Switching of metabolic programs in response to light availability is an essential function of the cyanobacterial circadian output pathway

2017 
The cycle of day and night is one of the most recurrent and predictable environmental changes on our planet. Consequently, organisms have evolved mechanisms that allow them to measure time over 24 hours and prepare for the periodic changes between light and dark. These mechanisms, known as circadian clocks, alter the activity of some of the organism’s genes in a rhythmic way across the course of a day. This in turn causes certain behaviors and biological activities of the organism to follow a daily cycle. The bacterium Synechococcus elongatus needs to be able to track the daily cycle of light and dark because it performs photosynthesis and depends on sunlight to form sugars, which can later be broken down to release energy. The time information encoded in the circadian clock of S. elongatus is transmitted to the protein RpaA, which drives the regular circadian changes in gene activity in the cell.
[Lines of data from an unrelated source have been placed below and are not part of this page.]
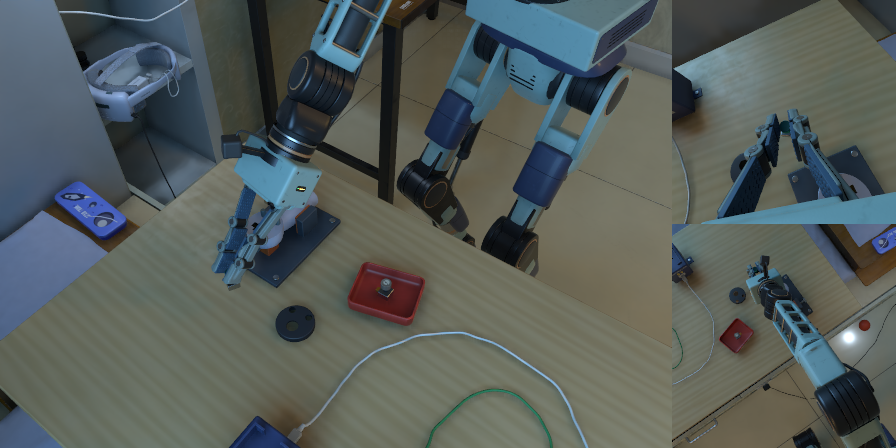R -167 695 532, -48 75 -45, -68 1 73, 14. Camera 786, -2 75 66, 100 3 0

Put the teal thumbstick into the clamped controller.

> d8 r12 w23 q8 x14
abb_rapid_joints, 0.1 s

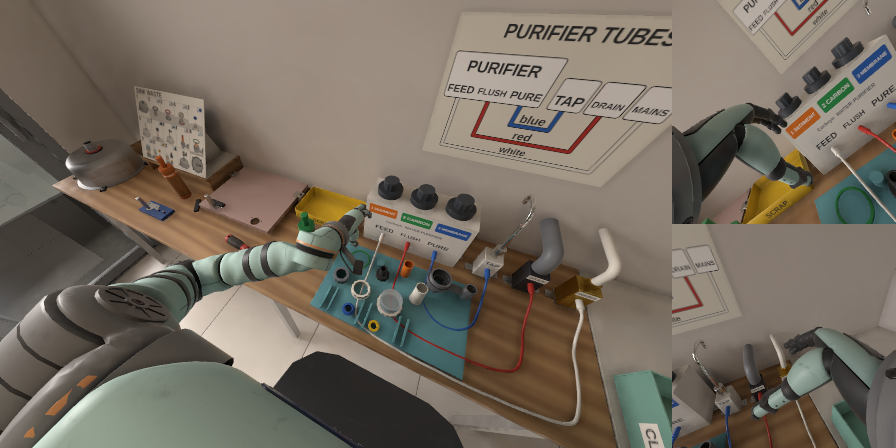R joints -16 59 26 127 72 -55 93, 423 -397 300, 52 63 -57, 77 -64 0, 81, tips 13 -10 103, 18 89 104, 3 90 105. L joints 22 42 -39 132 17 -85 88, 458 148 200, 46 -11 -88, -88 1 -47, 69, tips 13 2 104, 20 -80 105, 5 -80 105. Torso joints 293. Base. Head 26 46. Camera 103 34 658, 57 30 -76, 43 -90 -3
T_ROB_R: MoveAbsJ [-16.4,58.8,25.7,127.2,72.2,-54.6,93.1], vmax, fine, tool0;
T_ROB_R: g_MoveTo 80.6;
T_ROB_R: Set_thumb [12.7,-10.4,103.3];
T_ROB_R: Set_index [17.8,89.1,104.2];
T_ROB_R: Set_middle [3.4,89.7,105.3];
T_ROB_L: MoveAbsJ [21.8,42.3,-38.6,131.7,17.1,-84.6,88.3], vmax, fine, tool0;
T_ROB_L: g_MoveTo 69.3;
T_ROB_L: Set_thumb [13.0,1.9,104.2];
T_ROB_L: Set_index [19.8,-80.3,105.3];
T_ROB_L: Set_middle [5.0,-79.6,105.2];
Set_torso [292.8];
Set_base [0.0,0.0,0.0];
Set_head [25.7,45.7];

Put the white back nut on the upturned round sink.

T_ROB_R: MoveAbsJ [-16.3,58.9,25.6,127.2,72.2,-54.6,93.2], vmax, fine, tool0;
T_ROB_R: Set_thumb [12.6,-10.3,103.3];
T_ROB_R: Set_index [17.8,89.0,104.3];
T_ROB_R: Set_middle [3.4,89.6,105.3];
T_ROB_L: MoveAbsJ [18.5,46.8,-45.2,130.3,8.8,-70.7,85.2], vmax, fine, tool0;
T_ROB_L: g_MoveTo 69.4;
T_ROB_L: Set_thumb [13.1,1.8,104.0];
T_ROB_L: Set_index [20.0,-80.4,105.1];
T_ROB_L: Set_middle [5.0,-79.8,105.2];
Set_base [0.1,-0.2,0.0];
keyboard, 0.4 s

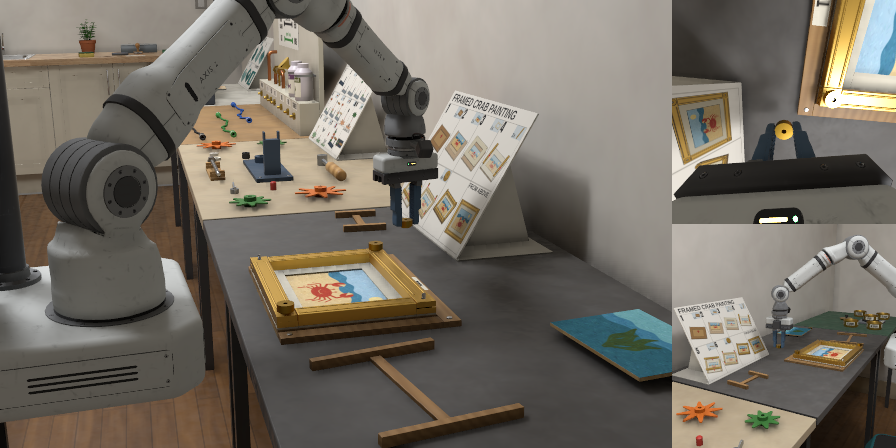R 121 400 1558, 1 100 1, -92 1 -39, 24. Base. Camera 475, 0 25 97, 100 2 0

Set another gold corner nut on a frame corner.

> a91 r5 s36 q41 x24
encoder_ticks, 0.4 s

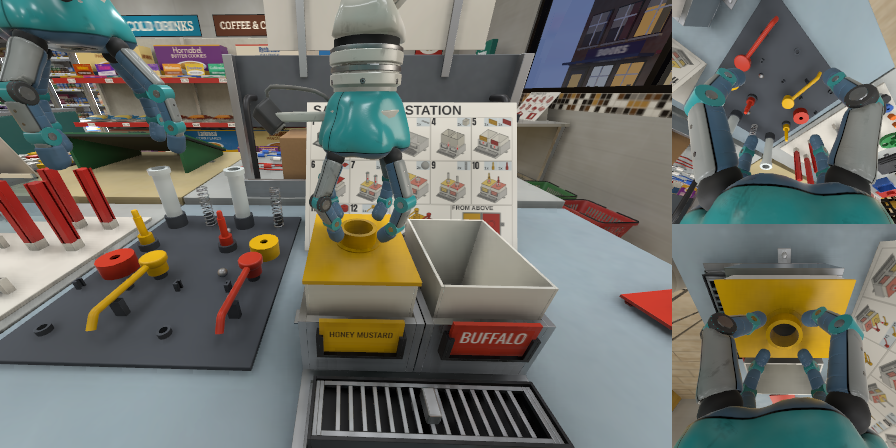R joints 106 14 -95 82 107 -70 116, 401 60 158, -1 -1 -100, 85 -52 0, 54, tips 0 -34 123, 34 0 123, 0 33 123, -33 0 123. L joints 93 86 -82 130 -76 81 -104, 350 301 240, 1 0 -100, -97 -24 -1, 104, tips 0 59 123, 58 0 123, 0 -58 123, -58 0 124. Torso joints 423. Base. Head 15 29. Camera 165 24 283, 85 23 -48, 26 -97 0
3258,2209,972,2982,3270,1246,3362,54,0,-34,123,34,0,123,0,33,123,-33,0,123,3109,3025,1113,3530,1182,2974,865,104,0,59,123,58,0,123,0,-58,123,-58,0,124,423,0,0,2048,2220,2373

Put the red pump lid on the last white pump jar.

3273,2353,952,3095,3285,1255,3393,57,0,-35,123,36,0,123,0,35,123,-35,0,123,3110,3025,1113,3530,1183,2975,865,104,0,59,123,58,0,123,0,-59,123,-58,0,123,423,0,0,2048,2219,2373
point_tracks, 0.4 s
If RpaA is removed from the cell or prevented from working, S. elongatus can no longer control rhythmic gene activity and is unable to survive the night. To better understand how the circadian system schedules biological tasks to help an organism to survive, Puszynska and O'Shea studied S. elongatus cells. This revealed that the bacteria normally prepare for darkness by storing sugars during the day and activating several genes at dusk to make enzymes that are required to break down stored sugars. This provides the cells with energy that they need to survive the night. But mutant cells that lack the gene that produces RpaA do not prepare for darkness; they do not accumulate a store of sugars during the day or activate the vital genes at dusk. They have low internal energy levels in the dark and they cannot survive long periods of darkness. Providing the mutant cells with sugar and restoring the activity of the genes responsible for breaking down sugar enabled the cells to maintain energy in darkness and survive the night. It therefore appears that one role of the circadian system of S. elongatus is to coordinate building up sugar reserves during the day with breaking down sugar stores to generate energy during the night. Puszynska and O'Shea also found many other genes that are not activated at dusk in the mutant cells. It will therefore be important to study whether other pathways that help cells to survive and grow are defective in these mutant cells.